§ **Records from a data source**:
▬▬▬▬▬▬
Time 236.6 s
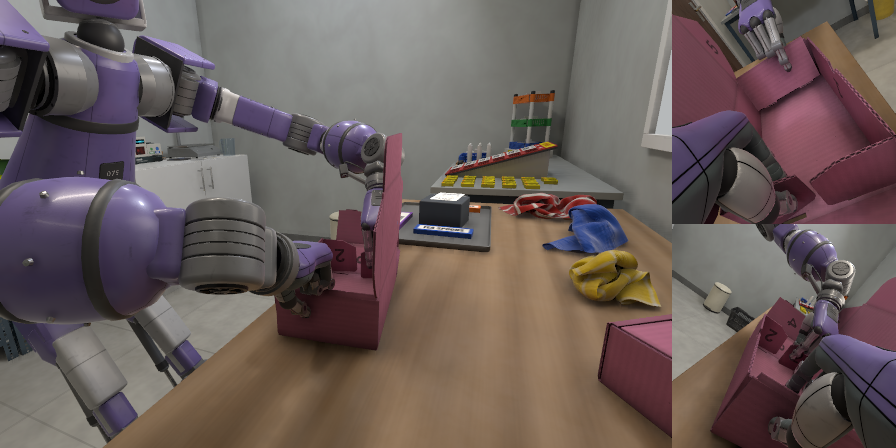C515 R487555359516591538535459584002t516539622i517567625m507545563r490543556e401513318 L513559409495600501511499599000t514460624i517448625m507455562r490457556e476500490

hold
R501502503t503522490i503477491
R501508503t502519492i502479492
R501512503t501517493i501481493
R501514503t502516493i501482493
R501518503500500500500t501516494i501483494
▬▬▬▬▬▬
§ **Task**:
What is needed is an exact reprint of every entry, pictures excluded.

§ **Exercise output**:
Time 236.6 s
C515 R487555359516591538535459584002t516539622i517567625m507545563r490543556e401513318 L513559409495600501511499599000t514460624i517448625m507455562r490457556e476500490

hold
R501502503t503522490i503477491
R501508503t502519492i502479492
R501512503t501517493i501481493
R501514503t502516493i501482493
R501518503500500500500t501516494i501483494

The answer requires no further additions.